Sunday, December 7, 2014

Schreber

227. First thoughts on Schreber
It is strange to travel from a no-nonsense world in a sense very different from the idea of ‘non-nonsense’ back in a far more populated and ‘modern’ town. The 'sensible' concerns in [this town] seem nothing more than rabid, phantom-like cancers of the spirit. Once a man has experienced the possibilities of great freedom in the wilderness of Alaska (or the wilderness of Argentina or Chile), he cannot but dive into what many would call a world of fantasy—but here is the rub for those of this developed, modern matrix: the world of fantasy your wild man seeks as his escape, is not a world of delusion, but a real place, a real environment in which he once lived. His insanity, as you call it, his delusion, his paranoia, is that his earth, and the men and women who once populated it, have died, have all died in the worst of holocausts. He screams back to a world that is alive and well, yet his screams fall to the ears of prisoners, of a type of man beaten, abused, manufactured, neutered, castrated of spirit, heart, soul, feeling, freedom, love, village, and autonomy. These western cities are a nightmare for such a man—yet when will the sun rise to make this bad vision end? This is all he is asking--but the walking dead can do nothing but ascribe insanity to such a man.

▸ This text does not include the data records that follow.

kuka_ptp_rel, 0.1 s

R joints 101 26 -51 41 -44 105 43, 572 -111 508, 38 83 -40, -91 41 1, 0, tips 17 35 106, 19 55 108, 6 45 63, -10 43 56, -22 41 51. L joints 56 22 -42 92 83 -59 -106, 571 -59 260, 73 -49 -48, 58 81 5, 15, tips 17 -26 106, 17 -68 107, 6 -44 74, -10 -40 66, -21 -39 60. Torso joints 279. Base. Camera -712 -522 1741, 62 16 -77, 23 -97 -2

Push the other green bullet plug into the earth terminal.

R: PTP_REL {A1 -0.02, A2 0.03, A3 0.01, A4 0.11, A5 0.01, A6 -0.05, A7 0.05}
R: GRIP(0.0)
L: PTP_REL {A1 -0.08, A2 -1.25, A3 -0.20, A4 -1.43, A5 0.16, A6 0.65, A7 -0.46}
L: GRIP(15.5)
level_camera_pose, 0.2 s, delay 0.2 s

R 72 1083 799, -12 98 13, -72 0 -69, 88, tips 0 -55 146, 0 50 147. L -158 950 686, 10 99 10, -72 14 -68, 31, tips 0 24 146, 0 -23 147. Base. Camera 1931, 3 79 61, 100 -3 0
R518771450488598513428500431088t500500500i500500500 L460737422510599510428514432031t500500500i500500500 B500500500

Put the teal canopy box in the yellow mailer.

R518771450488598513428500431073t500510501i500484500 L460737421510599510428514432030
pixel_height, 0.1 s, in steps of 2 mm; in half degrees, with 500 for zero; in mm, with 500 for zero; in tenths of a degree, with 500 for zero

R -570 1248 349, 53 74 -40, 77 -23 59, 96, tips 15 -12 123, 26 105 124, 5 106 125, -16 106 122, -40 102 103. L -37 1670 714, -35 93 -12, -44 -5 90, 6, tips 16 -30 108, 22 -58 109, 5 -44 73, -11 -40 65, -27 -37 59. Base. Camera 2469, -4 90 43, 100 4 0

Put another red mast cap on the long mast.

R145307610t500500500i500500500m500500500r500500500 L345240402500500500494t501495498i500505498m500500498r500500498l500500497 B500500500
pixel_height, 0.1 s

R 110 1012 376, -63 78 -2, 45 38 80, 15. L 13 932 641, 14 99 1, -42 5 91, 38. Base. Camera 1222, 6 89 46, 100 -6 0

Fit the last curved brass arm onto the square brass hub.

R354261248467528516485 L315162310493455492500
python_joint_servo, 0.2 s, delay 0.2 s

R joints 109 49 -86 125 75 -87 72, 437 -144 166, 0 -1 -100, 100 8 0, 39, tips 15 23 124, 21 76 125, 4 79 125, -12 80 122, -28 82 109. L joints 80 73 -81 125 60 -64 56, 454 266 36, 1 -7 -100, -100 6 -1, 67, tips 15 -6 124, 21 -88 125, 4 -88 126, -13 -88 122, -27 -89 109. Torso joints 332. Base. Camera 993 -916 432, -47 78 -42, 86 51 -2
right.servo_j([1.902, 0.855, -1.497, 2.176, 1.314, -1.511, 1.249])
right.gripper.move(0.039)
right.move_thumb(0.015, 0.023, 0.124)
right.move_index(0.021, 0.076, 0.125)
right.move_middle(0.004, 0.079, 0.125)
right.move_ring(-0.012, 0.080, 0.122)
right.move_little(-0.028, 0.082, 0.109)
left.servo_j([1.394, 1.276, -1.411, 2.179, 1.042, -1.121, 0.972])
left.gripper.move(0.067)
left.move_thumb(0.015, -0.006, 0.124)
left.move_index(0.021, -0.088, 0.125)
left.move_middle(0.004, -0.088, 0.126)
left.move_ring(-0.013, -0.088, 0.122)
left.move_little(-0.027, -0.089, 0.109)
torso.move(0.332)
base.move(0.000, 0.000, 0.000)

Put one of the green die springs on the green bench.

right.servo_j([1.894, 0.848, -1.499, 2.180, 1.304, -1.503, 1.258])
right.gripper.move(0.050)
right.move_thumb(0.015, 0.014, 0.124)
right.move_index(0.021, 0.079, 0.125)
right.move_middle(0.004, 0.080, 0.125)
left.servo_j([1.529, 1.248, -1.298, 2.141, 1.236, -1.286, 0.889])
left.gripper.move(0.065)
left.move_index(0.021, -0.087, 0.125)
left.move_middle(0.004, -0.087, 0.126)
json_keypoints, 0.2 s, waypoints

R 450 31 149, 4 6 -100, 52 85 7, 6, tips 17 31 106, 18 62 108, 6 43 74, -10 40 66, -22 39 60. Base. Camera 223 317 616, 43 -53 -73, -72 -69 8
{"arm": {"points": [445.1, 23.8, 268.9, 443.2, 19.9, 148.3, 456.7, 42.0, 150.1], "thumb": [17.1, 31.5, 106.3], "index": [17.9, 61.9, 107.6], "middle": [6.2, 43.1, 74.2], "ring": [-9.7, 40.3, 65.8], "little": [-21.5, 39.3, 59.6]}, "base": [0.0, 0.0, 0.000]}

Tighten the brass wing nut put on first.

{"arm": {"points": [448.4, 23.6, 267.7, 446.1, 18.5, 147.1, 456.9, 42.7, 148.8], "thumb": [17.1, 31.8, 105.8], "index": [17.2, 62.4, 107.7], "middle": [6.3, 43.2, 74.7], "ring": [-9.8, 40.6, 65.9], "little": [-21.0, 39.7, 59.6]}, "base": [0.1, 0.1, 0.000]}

The shock of his transfer to the environment is so intense, bewildering, disorienting, and confusing—he sees this 'very normal,' operating reality as his worst nightmare, as the apocalypse of man.

Everything worked out fine in his previous life. He walked out to the lake with K and the family and they threw stones. They drank beer and they shot guns in the woods. They chopped wood and fried fish late into the nights and slept until noon. K would speak for hours about land, about how to build a home and stay warm, about working hard and getting a man’s roots planted. He knew these things because he had done it himself, was living in the very home he built, had lived on his land for 19 years.“These hills,” he told me, “are my last but they are mine. They will be were I am buried.”

Yet I read about the “delusions” that Schreber had and that are apparently characteristic of schizophrenia and it is clear to me that these so-called mental illnesses are products of the human spirit’s resistance against high-modernist schema—we lose the exploration, we lose our freedom, we lose the thrill of escape and wander, we lose our experience of the lake, the stars, the sky, the snow, the great mystery of our ascending and descending the mountains, of our deep and ecstatic love of others, of the real risk of our death or what we might better describe as our becoming one with a great and vast and eternal nature, a great and final release that may well be just the beginning. Indeed, our primitive past was a utopia, plain and simple, but what cruelty have been these modern times: for not only do these times seek to annihilate a past which was man’s great freedom and paradise, but it has attempted to cauterize man’s very spiritual tie to this past in such a way that a man must have a complete rebirth to enter into, once again, such a mystic, such a limitless, such a free world.

No-nonsense, back in the woods, in Alaska, meant none of the bullshit of the city and any of its mental illness. Yet everything we do here outside of your matrix, our values, our lives, our pursuits, our desire for privacy and seclusion, our desire to be left alone from the machine that eats both the wilderness and the free spirit of man—everything we do away from you people and your nightmare of a civilization has no value because it has no place in your scheme of legibility, coersion, and control, because it is a sphere of freedom that will never willingly be relinquished, because men of death and darkness burn in the presence of light, burn in the energy of free men, are deafened by the laughter of wind.